AI will continue to be a long-term investment focus for Alphabet, Pichai said.

“As we expand access to our new AI services, we continue to make meaningful investments in support of our AI efforts,” he said. “We remain committed to durably re-engineering our cost base in order to help create capacity for these investments in support of long term sustainable financial value. Across Alphabet, teams are looking at ways to operate as effectively as possible focused on their biggest priorities.”

On the Google Cloud side, over 60 percent of the world’s 1,000 largest companies are customers, Pichai said.

“At Cloud Next, we showcased amazing innovations across our entire portfolio of infrastructure, data and AI, workspace collaboration, and cybersecurity solutions,” he said. “We offer advanced AI-optimized infrastructure to train and sell models at scale. And today, more than half of all funded generative AI startups are Google Cloud customers.”

Alphabet continues to provide a wide range of accelerator options, including its new A3 VMs powered by Nvidia’s H100 GPUs, Pichai said. The company is also winning customers with Cloud TPU v53 ASICs for accelerating machine learning workloads, he said.

Between the second and third quarters, the number of active generative AI projects on Alphabet’s Vertex AI training, testing, and development platform grew by 700 percent, Pichai said.

He also cited the power of Google’s Duet AI AI-powered collaboration platform that was created using Google’s leading large foundation models and trained to help users be more productive on Google Cloud.

“We continue expanding its capabilities and integrating it across a wide range of cloud products and services. … Companies are increasingly using AI for the purpose of analyzing data,” he said. “And customers are choosing Google Cloud because we are the only large cloud provider with a unified platform to analyze structured and unstructured data.”

Some of those startups include Tel Aviv, Israel AI21 Labs; Palo Alto, Calif.-based Contextual AI; New York-based Elemental Cognition; and San Francisco-based Writer, he said. Alphabet has also invested $300 million in Anthropic, an AI startup founded by former employees at rival OpenAI.

Alphabet has also integrated Duet AI across its cybersecurity portfolio to provide generative AI-powered assistance in Mandiant Threat Intelligence, Chronicle Security Operations, and Security Command Center, Pichai said.

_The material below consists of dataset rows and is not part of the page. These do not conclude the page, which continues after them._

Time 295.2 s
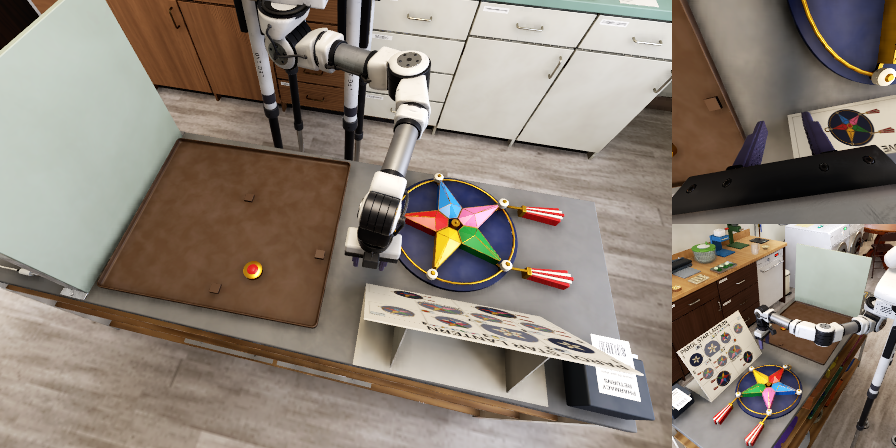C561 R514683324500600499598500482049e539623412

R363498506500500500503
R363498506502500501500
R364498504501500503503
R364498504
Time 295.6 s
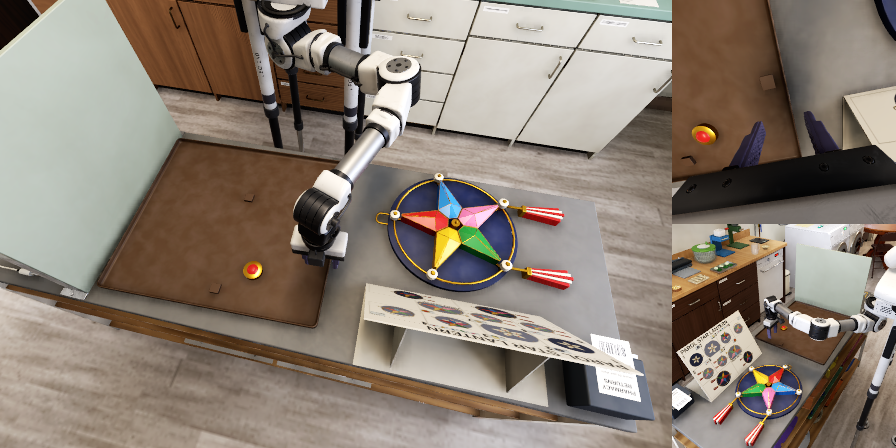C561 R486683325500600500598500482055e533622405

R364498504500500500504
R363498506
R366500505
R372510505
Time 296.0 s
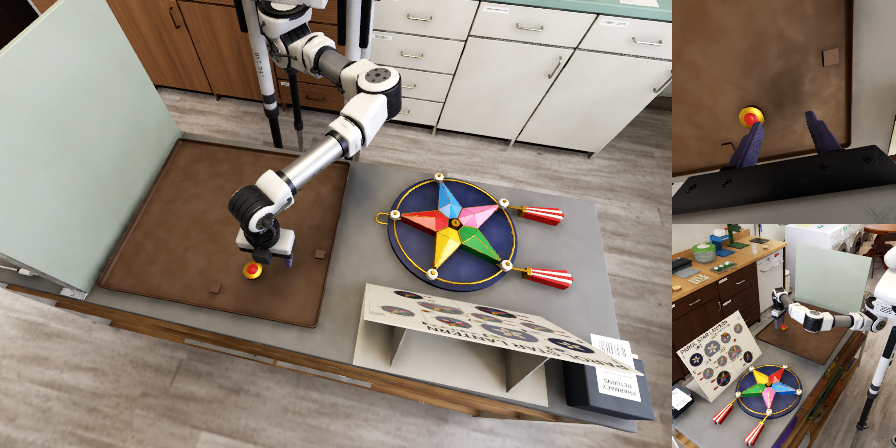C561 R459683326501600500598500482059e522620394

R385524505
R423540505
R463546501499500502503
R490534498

“This reduces the time security teams spend writing, running, and refining searches by seven times,” he said. “We are the only leading security provider that combines frontline intelligence and expertise, a modern security operations platform, and a trusted cloud foundation, all infused with generative AI.”

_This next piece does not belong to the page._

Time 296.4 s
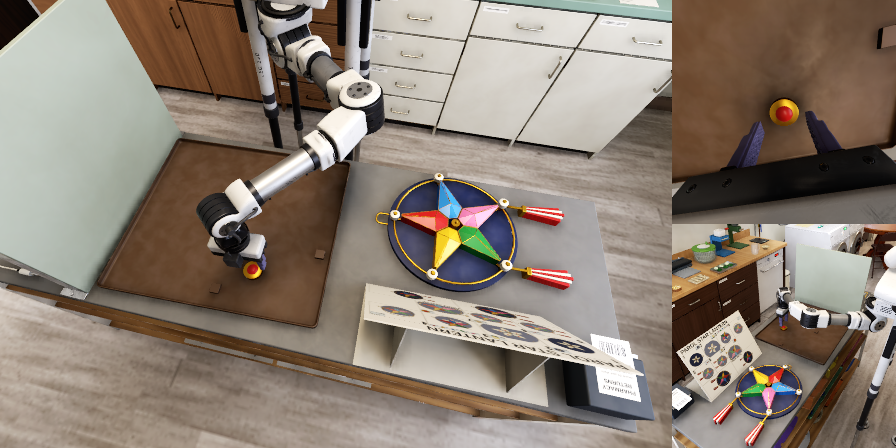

For its third fiscal quarter 2023, which ended September 30, Alphabet reported total revenue of $76.69 billion, up 11 percent over the $69.09 billion the company reported for its third fiscal quarter 2022.

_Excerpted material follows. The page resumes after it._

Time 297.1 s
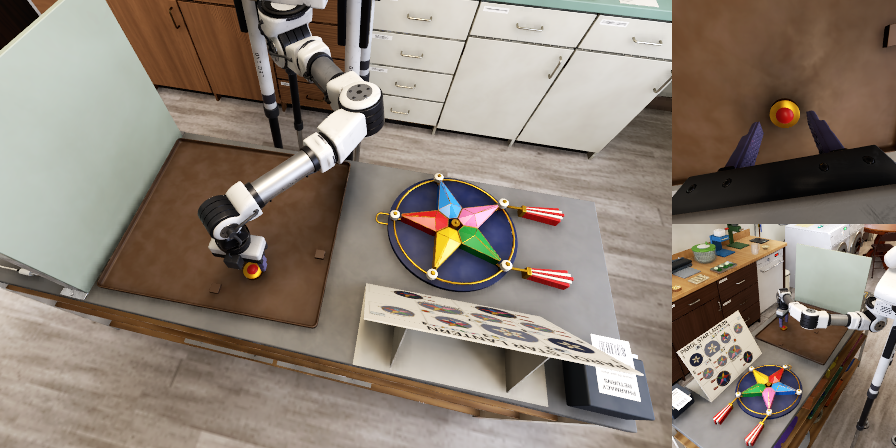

This included Google Cloud revenue of $8.41 billion, up 22 percent over the $6.87 billion the company reported for the year-ago quarter. Alphabet stock sank 6 percent in after-hours trading Tuesday as cloud revenue came in slightly below Wall Street expectations.

Google Cloud reported operating income of $266 million, up significantly from the $440 million loss the business reported last year.

The Google Cloud business includes infrastructure and platform services, collaboration tools, and other services for enterprise customers. The organization generates revenue from fees received for Google Cloud Platform services, Google Workspace communication and collaboration tools, and other enterprise services, the company said.

U.S. revenue for the quarter was $36.35 billion, up from $33.37 billion.

Total revenue beat analyst expectations by $980 million, according to seeking Alpha. However, Google Cloud revenue missed analyst expectations, the only segment that missed, Seeking Alpha said.

Alphabet also reported GAAP net income for the quarter of $19.69 billion or $1.55 per share, up from $13.91 billion or $1.06 per share. That beat analyst expectations by 10 cents per share, Seeking Alpha reported.